Ya en la calle, cuando Fiodor se despedía de Goryainov, éste retuvo su mano en la suya, que era grande y suave, y le dijo, arrugando los ojos:
—Permítame decirle, muchacho, que le considero un gran bromista. Ha muerto hace poco el socialdemócrata Belenki —especie de emigrado perpetuo, por así decirlo: le desterró el zar y después el proletariado, por lo que siempre que se recreaba en rememorar, empezaba así: «U nas v Sheneve, chez nous a Genève...» ¿Escribirá usted asimismo sobre él, tal vez?
—No le comprendo —dijo Fiodor en tono inquisitivo.

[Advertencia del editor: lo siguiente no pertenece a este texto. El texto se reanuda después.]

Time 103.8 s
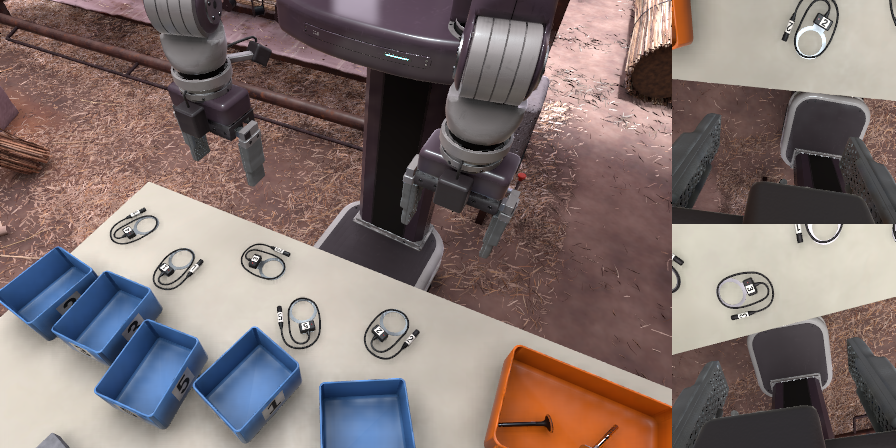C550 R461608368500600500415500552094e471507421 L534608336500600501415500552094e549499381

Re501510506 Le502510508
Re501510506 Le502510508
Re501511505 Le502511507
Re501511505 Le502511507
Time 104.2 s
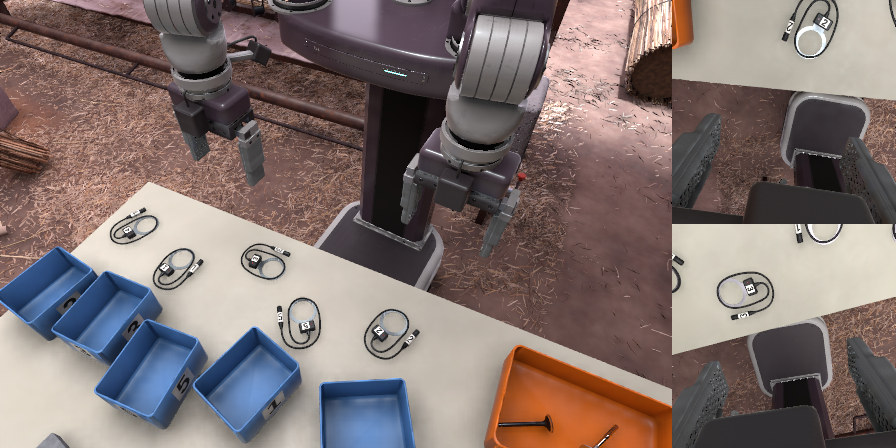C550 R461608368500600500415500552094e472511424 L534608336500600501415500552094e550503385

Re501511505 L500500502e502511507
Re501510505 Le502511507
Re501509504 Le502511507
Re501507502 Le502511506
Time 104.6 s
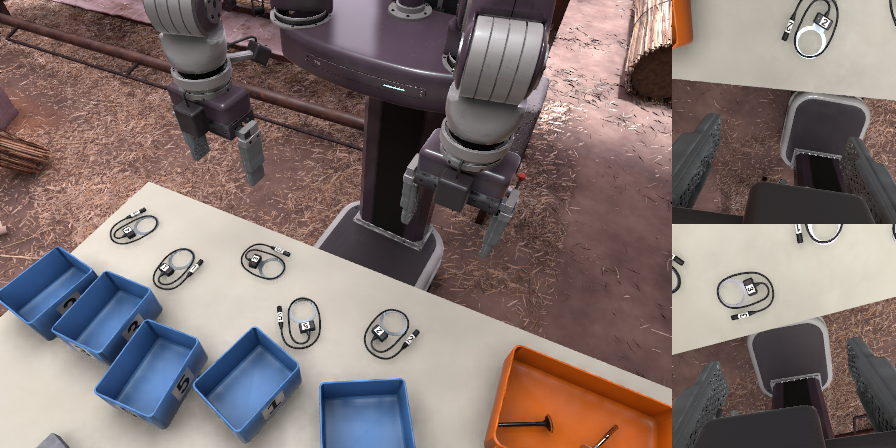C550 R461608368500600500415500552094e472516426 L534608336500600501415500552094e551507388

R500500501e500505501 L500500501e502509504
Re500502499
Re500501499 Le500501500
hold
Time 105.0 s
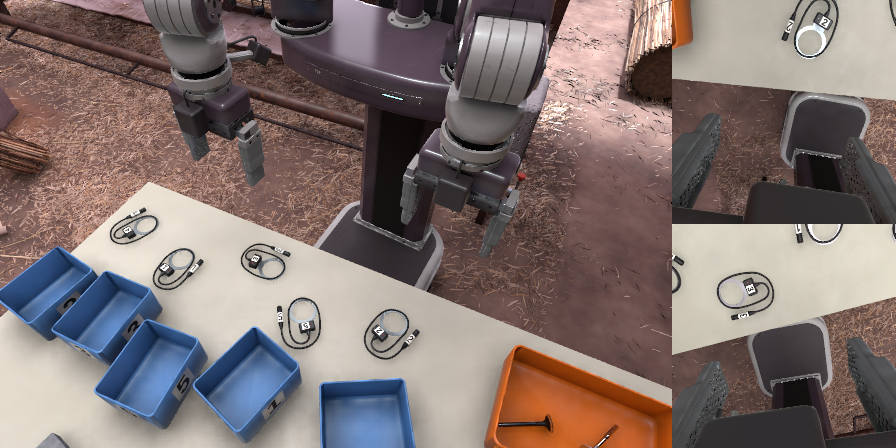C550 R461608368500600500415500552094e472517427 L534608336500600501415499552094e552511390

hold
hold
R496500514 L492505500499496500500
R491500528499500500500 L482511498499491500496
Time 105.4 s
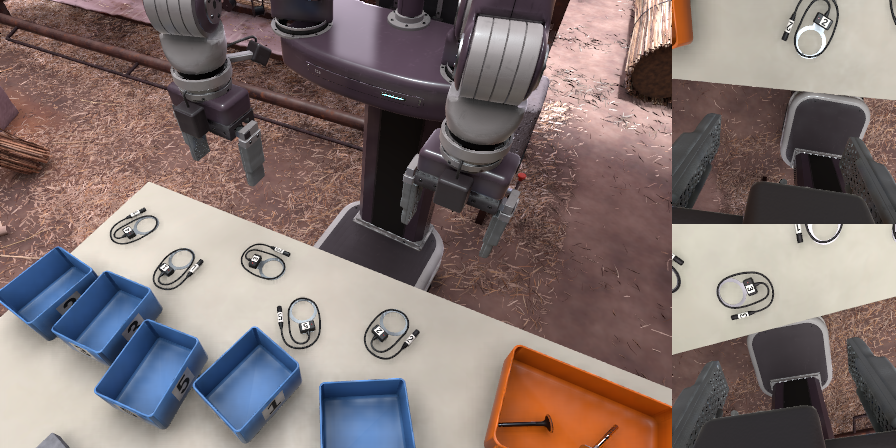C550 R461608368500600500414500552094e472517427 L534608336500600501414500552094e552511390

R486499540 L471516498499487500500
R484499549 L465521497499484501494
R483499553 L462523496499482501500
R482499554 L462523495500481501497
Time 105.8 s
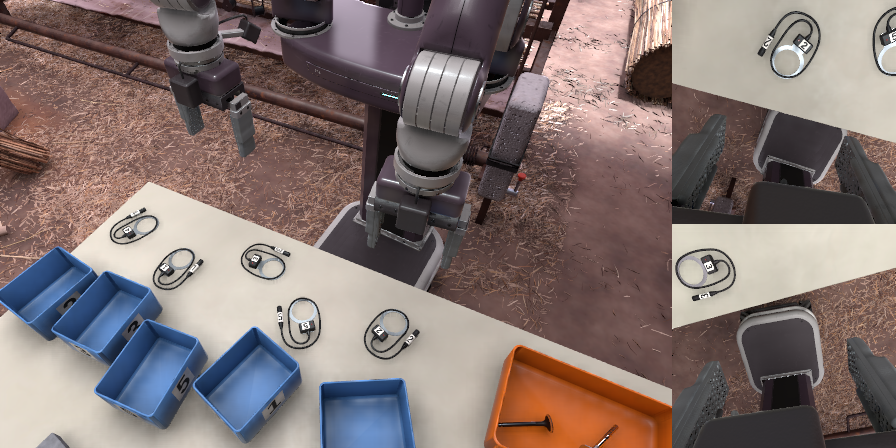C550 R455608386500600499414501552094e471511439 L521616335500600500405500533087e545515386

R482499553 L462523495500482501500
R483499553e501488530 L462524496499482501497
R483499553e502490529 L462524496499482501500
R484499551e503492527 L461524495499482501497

—No, pero en cambio yo he comprendido perfectamente. Usted va a escribir sobre Chernyshevski tanto como yo sobre Belenki, pero ha puesto en ridículo a su auditorio y sacado a relucir un argumento interesante. Le deseo lo mejor, buenas noches—, y se alejó con paso lento y pesado, apoyándose en el bastón y levantando un hombro un poco más que el otro.

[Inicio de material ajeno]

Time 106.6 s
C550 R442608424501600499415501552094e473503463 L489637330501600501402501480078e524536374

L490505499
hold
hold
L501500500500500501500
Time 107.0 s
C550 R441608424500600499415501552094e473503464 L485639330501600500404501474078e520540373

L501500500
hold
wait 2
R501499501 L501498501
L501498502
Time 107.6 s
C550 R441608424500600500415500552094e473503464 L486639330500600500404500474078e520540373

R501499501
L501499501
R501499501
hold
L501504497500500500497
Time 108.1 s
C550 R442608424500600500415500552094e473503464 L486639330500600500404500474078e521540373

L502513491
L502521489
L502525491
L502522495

El modo de vida al que se había aficionado mientras estudiaba las actividades de su padre volvió a ser habitual para Fiodor. Era una de esas repeticiones, una de esas «voces» temáticas con las cuales, según todas las reglas de la armonía, el destino enriquece la vida de los hombres observadores. Pero ahora, enseñado por la experiencia, no se permitió el descuido anterior en el empleo de fuentes y adjuntaba a la nota más insignificante la indicación exacta de su origen. Frente a la Biblioteca Nacional, cerca de un estanque de piedra, las palomas se arrullaban entre las margaritas del césped. Los libros solicitados llegaban en un vagoncito que se deslizaba por raíles inclinados hasta los bajos del local aparentemente pequeño, donde esperaban ser distribuidos y donde parecía que había sólo unos cuantos libros en los estantes cuando de hecho se trataba de una acumulación de millares.